From the perspective of the developer, price reductions are a gift to consumers brought about by technological improvements and efficiency, while behind the florid prose of those generous developers, they still have one eye on what the competition is doing. If it seems necessary to discount in order to attract or maintain customers, model developers look as if they are willing to adjust their pricing, especially at a time when model company valuation has little to do with profitability and more to do with momentum. From the consumer side, businesses are still trying to figure out where AI sits between being a cost center and a profit center, but for now it is almost a prerequisite that almost any business has some sort of AI development project underway, and with prices coming down precipitously, the pressure is off, at least for a while.
However that price deflation also comes at a cost, as while commodity AI prices are declining, specialized AI services are getting more expensive, creating a more complex picture for AI buyers. Is it cheaper to build than buy? Is it cheaper to Host or outsource? Do I want to build an AI development team or buy packaged products? Google recently included Gemini AI into Google Workspace, which led to a price increase for the entire suite, while Gemini Flash 8B, released only 2 months after Gemini Flash 1.5 saw an input price drop from $0.075 to $0.0375 and an output price drop from $0.30 to $0.15. This means that static pricing plans are likely a thing of the past and will change with every new model, perhaps leading to the new position of ‘VP of AI Procurement’. But in all seriousness, Ai has moved from being an ‘on the box’ logo to being a necessary component of operational R&D, and a complex path for businesses who have had little experience with both the technology and AI cost structure, and little experience with building AI applications.
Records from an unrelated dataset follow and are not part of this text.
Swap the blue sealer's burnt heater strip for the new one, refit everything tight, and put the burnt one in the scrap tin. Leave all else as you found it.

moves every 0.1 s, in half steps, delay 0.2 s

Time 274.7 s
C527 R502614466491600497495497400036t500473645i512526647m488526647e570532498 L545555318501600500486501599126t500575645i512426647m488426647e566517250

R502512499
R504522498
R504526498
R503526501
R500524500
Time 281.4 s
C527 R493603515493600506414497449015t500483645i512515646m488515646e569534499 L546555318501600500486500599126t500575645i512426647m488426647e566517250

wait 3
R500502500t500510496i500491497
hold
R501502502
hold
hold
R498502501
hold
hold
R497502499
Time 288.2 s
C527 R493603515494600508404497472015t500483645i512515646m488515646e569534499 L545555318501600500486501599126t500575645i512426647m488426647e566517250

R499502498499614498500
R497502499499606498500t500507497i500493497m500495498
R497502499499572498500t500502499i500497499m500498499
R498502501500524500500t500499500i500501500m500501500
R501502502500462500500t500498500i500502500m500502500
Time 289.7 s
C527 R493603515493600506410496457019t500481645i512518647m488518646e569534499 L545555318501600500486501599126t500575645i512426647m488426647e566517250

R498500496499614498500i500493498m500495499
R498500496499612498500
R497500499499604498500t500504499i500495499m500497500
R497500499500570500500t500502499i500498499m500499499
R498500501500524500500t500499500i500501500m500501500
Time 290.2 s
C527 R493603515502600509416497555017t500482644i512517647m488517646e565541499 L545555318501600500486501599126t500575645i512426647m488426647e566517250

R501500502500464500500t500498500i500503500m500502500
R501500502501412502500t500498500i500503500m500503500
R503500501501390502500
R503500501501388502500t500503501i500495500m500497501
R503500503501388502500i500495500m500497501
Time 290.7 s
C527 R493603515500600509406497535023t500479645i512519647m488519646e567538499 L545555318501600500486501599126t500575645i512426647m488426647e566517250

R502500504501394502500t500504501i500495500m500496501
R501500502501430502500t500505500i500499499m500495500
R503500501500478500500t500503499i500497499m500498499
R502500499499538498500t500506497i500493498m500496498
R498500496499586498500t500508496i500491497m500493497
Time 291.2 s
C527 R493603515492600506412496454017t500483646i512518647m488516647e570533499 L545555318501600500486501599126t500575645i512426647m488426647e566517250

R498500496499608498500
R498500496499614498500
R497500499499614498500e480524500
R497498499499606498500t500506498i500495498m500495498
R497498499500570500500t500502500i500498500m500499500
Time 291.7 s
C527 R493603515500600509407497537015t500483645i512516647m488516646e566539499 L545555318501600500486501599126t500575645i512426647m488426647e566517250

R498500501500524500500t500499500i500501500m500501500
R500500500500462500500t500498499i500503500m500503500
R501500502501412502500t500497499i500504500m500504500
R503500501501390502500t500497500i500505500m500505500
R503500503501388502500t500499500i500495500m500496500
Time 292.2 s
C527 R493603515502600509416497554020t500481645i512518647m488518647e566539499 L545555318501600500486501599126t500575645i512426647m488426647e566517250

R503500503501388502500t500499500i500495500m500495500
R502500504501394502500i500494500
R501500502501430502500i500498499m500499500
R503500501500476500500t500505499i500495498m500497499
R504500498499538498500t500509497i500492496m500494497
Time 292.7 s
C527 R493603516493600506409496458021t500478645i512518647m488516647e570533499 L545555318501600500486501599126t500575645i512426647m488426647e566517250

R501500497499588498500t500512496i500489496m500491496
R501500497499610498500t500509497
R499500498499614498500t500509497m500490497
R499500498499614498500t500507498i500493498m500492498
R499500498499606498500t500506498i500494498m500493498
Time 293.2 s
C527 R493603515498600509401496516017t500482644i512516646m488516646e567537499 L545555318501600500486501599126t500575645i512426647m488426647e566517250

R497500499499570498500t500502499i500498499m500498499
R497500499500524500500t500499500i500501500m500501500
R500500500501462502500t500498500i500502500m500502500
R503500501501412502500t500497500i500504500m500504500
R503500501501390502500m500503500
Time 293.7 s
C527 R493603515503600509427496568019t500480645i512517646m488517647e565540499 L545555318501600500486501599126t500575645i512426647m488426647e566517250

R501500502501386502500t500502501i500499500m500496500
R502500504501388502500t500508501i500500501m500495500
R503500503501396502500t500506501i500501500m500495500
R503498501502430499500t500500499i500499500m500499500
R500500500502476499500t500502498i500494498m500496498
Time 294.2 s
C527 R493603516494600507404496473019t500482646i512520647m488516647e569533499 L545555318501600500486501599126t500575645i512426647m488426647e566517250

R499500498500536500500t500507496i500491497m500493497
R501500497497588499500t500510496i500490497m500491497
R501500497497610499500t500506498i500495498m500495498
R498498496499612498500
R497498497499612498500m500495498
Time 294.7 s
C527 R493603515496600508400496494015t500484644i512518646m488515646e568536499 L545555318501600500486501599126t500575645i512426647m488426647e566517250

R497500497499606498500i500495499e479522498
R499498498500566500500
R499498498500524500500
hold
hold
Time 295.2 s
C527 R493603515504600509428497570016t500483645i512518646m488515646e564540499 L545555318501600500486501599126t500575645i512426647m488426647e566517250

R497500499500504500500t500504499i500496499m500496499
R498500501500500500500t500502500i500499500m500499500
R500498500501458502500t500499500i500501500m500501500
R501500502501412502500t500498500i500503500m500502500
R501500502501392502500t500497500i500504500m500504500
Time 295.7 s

[1] Standard metric for assessing image quality that measures statistical distribution of generated images against a set of real images.

[2] This measures the semantic similarity between an image and its corresponding text prompt.

[3] Measures how well the generated image accurately reflects details, objects, spatial relationships, and atributes that were defined in the text prompt.

Consumers are in a more advantageous position, with LLM-like applications being offered for free or at minimal cost and a highly competitive industry with key players looking to gain share over near-term profitability. Consumers can take advantage of said competition with embedded AI applications or LLMs at no cost, while businesses who have serious AI aspirations are caught in the middle of a key determination as to build or buy. One would assume that with deflationary AI model pricing the lean would be to the build side, but with TCO and ROI still a bit on the fuzzy side, a clear path for businesses is less apparent. The good news is that at least one side of the equation is decreasing. As to the implications for model builder companies, that’s for another day.